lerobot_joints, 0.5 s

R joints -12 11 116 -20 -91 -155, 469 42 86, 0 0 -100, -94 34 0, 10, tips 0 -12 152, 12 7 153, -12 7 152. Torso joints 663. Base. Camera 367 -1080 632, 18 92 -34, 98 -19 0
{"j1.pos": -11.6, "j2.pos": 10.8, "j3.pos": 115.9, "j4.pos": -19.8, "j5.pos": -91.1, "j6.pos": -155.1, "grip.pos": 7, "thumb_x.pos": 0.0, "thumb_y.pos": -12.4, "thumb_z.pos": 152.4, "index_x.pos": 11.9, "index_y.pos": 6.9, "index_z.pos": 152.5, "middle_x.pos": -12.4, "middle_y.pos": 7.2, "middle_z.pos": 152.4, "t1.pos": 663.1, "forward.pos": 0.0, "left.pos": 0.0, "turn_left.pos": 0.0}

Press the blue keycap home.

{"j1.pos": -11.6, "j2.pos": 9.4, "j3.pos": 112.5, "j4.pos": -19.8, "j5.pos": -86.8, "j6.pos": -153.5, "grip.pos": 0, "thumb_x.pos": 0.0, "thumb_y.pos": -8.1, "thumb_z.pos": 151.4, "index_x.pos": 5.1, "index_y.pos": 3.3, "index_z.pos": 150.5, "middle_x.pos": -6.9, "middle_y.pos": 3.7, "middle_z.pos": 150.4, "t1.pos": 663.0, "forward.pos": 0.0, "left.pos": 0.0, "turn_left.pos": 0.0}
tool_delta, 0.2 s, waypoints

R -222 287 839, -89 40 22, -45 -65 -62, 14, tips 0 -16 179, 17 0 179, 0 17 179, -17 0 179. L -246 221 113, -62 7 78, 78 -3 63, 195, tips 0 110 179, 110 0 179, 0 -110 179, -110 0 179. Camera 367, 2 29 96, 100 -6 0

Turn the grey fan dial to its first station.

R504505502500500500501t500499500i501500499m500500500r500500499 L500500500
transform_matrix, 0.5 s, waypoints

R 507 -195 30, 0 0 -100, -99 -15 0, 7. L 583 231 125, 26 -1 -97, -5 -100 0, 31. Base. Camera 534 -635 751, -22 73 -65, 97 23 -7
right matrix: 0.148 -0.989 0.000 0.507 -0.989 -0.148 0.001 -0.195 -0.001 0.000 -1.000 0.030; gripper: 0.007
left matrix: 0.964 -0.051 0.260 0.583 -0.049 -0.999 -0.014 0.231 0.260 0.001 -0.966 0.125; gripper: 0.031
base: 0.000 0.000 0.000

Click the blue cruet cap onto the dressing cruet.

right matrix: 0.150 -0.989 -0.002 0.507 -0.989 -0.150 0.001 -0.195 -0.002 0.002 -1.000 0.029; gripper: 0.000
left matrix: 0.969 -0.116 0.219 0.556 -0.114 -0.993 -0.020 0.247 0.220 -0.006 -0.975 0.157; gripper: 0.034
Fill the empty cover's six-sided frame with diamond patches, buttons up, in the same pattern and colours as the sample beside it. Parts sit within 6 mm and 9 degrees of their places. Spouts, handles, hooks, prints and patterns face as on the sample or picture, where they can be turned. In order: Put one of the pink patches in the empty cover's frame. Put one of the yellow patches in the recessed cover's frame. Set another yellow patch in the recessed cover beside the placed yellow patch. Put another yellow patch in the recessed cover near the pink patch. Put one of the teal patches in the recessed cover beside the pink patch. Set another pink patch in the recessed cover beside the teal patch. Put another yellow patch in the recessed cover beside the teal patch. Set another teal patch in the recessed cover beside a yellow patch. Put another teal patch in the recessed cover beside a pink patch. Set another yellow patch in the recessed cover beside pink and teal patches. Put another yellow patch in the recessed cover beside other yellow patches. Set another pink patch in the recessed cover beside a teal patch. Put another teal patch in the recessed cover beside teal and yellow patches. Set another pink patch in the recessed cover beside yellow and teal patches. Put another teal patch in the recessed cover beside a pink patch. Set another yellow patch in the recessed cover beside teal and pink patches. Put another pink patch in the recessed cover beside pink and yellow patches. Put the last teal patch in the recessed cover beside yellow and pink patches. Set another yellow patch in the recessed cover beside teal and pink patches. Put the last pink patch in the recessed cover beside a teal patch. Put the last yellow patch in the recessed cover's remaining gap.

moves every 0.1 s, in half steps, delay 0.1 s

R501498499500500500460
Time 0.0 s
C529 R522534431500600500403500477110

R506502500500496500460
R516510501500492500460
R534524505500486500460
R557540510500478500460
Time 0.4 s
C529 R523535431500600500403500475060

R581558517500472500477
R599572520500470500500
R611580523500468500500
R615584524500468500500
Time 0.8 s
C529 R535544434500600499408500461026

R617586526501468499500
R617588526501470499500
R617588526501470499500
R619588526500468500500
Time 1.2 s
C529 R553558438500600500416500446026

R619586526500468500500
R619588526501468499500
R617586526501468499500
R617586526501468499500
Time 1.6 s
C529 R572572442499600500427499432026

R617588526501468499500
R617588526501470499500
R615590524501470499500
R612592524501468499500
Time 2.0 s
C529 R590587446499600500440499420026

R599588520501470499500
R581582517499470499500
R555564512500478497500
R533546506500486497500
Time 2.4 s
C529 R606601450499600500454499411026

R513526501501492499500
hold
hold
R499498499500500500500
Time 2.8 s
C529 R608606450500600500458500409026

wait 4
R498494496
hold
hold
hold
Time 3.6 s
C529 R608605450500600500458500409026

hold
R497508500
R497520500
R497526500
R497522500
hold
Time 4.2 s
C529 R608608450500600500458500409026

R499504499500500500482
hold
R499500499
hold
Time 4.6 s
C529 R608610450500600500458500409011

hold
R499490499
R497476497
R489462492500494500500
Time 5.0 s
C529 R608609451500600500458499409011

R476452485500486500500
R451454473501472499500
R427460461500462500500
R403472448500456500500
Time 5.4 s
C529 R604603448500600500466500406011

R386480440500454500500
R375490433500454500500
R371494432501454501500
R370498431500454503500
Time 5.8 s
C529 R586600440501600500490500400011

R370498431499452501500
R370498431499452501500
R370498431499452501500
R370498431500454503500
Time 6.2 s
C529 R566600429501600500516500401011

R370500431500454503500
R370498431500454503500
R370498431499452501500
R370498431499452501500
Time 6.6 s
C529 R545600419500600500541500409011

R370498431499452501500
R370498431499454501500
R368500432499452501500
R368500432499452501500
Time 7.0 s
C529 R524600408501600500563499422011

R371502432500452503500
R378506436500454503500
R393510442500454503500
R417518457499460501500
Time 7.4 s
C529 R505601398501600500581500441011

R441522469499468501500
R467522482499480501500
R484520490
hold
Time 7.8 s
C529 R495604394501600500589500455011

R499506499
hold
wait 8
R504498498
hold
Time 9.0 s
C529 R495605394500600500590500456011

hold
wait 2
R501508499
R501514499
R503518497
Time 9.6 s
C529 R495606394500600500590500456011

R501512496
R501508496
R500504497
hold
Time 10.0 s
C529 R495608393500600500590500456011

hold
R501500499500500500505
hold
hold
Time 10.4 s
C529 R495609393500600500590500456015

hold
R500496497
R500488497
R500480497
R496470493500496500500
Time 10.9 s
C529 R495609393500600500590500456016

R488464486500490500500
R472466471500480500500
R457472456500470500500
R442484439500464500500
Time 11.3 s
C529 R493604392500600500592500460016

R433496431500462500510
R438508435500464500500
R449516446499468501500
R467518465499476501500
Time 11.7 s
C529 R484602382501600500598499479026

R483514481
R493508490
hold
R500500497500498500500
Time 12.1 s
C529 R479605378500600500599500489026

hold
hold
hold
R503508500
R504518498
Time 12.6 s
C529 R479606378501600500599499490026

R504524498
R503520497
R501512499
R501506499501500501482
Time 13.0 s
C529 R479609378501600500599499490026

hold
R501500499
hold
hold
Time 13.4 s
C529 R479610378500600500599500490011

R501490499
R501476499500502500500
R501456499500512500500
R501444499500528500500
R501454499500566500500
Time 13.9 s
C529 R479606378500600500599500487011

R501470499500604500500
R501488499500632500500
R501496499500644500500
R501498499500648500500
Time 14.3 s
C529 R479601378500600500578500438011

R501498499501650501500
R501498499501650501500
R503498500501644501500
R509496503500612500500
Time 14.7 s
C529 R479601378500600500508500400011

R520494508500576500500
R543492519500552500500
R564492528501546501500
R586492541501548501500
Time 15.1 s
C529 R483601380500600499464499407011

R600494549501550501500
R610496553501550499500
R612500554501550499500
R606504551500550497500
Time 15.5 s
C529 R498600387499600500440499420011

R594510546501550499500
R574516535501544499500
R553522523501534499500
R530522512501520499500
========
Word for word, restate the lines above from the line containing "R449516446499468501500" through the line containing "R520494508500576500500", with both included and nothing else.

R449516446499468501500
R467518465499476501500
Time 11.7 s
C529 R484602382501600500598499479026

R483514481
R493508490
hold
R500500497500498500500
Time 12.1 s
C529 R479605378500600500599500489026

hold
hold
hold
R503508500
R504518498
Time 12.6 s
C529 R479606378501600500599499490026

R504524498
R503520497
R501512499
R501506499501500501482
Time 13.0 s
C529 R479609378501600500599499490026

hold
R501500499
hold
hold
Time 13.4 s
C529 R479610378500600500599500490011

R501490499
R501476499500502500500
R501456499500512500500
R501444499500528500500
R501454499500566500500
Time 13.9 s
C529 R479606378500600500599500487011

R501470499500604500500
R501488499500632500500
R501496499500644500500
R501498499500648500500
Time 14.3 s
C529 R479601378500600500578500438011

R501498499501650501500
R501498499501650501500
R503498500501644501500
R509496503500612500500
Time 14.7 s
C529 R479601378500600500508500400011

R520494508500576500500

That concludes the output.